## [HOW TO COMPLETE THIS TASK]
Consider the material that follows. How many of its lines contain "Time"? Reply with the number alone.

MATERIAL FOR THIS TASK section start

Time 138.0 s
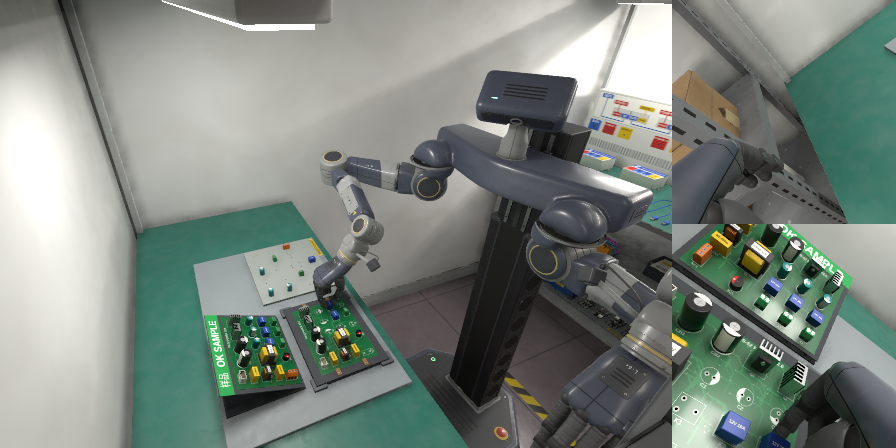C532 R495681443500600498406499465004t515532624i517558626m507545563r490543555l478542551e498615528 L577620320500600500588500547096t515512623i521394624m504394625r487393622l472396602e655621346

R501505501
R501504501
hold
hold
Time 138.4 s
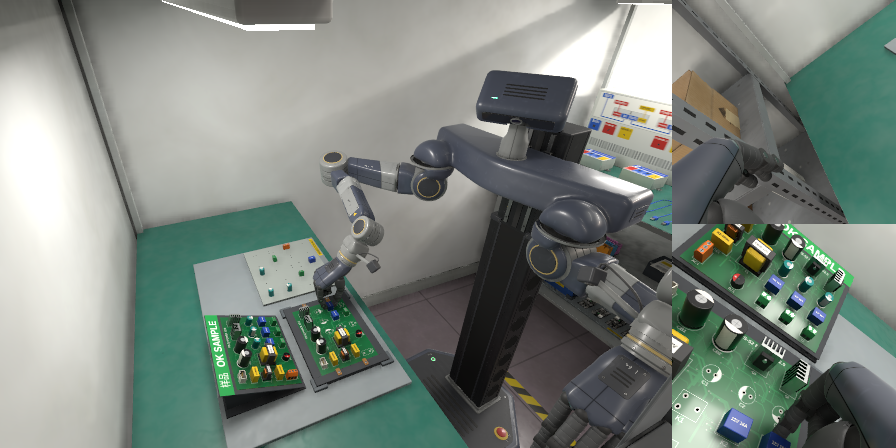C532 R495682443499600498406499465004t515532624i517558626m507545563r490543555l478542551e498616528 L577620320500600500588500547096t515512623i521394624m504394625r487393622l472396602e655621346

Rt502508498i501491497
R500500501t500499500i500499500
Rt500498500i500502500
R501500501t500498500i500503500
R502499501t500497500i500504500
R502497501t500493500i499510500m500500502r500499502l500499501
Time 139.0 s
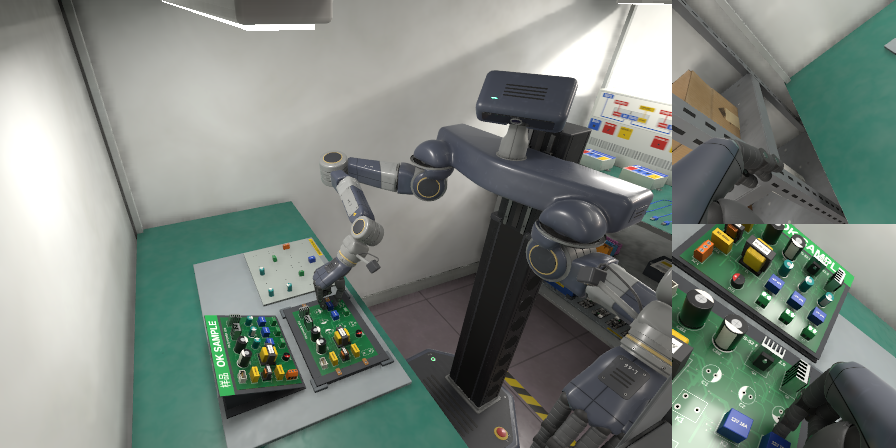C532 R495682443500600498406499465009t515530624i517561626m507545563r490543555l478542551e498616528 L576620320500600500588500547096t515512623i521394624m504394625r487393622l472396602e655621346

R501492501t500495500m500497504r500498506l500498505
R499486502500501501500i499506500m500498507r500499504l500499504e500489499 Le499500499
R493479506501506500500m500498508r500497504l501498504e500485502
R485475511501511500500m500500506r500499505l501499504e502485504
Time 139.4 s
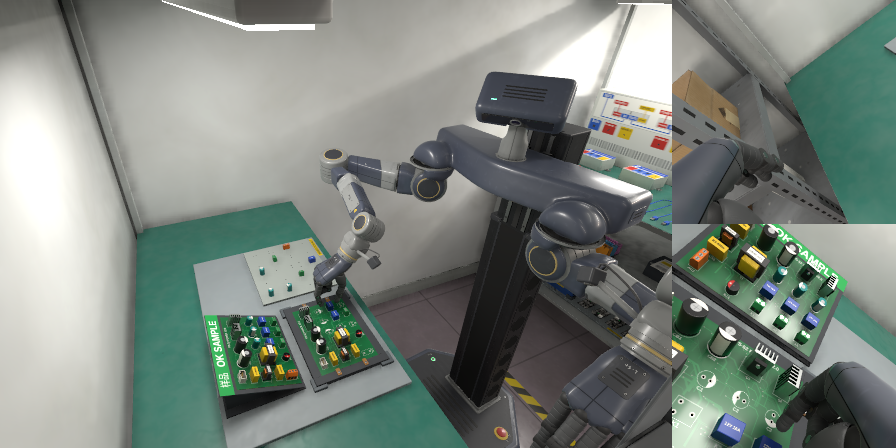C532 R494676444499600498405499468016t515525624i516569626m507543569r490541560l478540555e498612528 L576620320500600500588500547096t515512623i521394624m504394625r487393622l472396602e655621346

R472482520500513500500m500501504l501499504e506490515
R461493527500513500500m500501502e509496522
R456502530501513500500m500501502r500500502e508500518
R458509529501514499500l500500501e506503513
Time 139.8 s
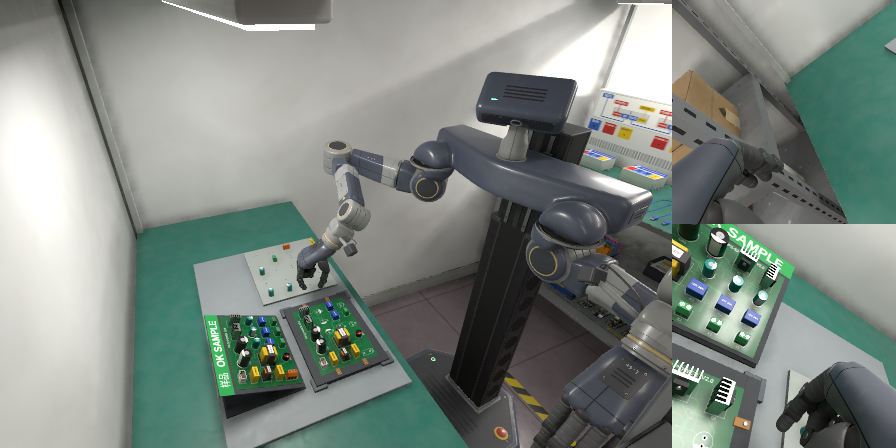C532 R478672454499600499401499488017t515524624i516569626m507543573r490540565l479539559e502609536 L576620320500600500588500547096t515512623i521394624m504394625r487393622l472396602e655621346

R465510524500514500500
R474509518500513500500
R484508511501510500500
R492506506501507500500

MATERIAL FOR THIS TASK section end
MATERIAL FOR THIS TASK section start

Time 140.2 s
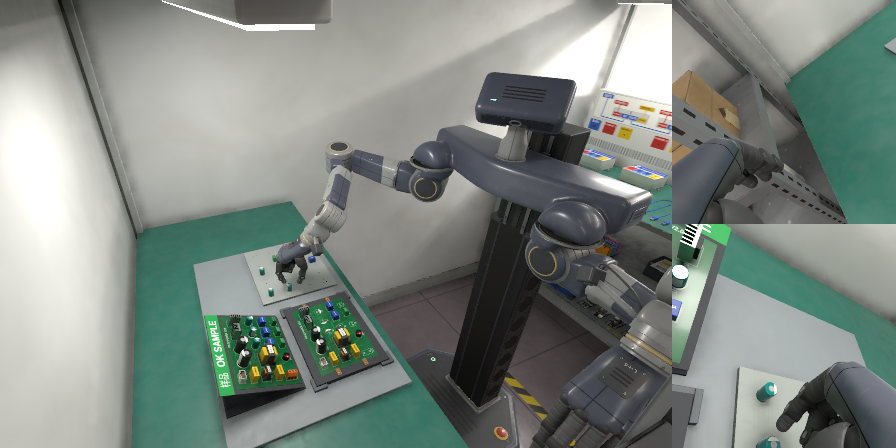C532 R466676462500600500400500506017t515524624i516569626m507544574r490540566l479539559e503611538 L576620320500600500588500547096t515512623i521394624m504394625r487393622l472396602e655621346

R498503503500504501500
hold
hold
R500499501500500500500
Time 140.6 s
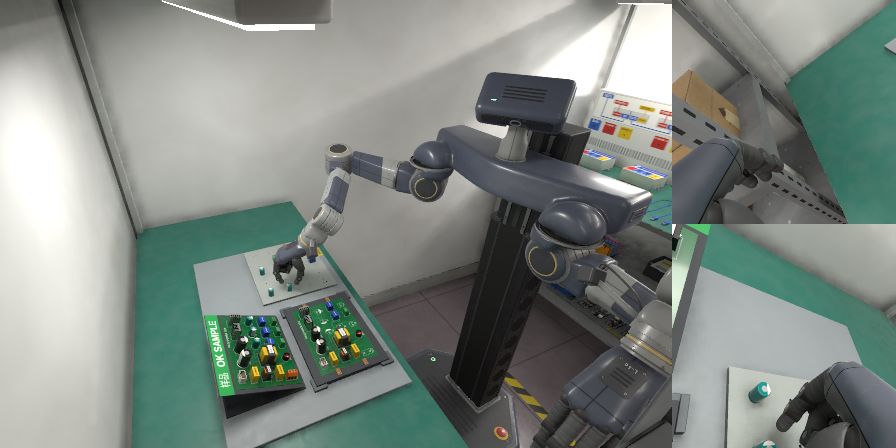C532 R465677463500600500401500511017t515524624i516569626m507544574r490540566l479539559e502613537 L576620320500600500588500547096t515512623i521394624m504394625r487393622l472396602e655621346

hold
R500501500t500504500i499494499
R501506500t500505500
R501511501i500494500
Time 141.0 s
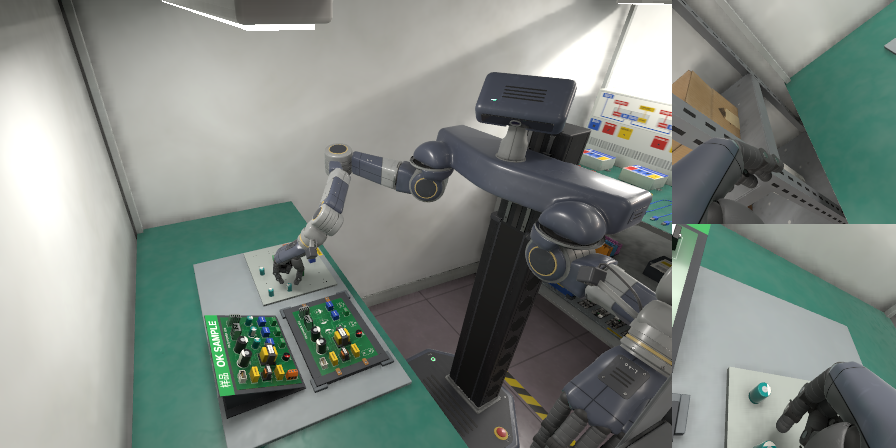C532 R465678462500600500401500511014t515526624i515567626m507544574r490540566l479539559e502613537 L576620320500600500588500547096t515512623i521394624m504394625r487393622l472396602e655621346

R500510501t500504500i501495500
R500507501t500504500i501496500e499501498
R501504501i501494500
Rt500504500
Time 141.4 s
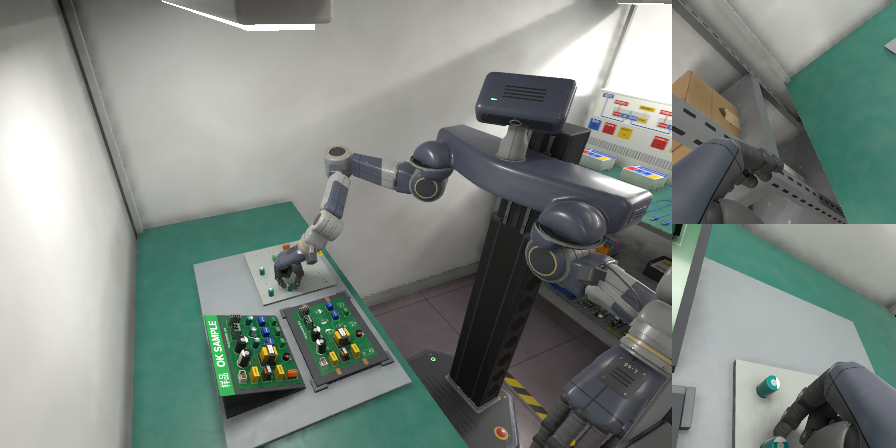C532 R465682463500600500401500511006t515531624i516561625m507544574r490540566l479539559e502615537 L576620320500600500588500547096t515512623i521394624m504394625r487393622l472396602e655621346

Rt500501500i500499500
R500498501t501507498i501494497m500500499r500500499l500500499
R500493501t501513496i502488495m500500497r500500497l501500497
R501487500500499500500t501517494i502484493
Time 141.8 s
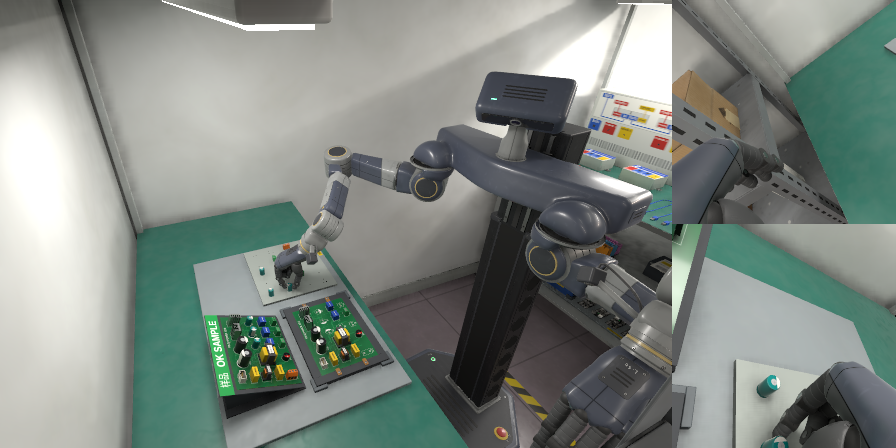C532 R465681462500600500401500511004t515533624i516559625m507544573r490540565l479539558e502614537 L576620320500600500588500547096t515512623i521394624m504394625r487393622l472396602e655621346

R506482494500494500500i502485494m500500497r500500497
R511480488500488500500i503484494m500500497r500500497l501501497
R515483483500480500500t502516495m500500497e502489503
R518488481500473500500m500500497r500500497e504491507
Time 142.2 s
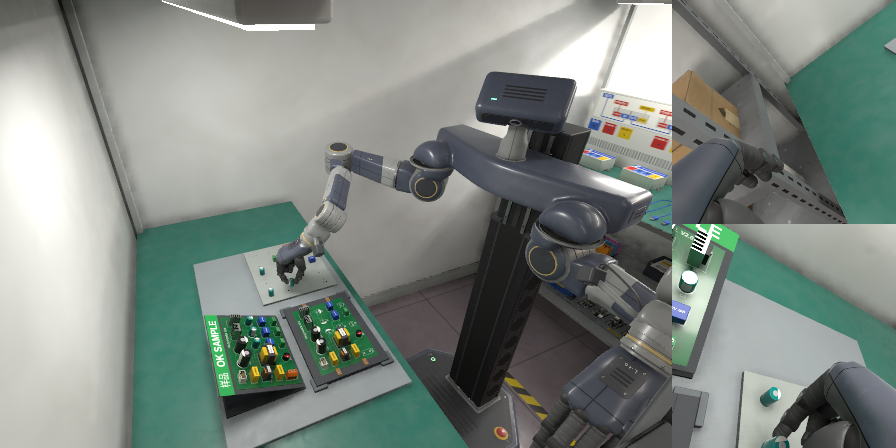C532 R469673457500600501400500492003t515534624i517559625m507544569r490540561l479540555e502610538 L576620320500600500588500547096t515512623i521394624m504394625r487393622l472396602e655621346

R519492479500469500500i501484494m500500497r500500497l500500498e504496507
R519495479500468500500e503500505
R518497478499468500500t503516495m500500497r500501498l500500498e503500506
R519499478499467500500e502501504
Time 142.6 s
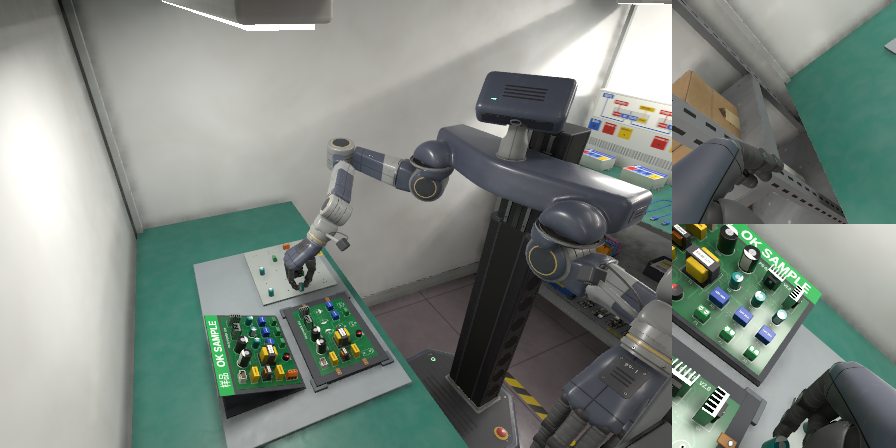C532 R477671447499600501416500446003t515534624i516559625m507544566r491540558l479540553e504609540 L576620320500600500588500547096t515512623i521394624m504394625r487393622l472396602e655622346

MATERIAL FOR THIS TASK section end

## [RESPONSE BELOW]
12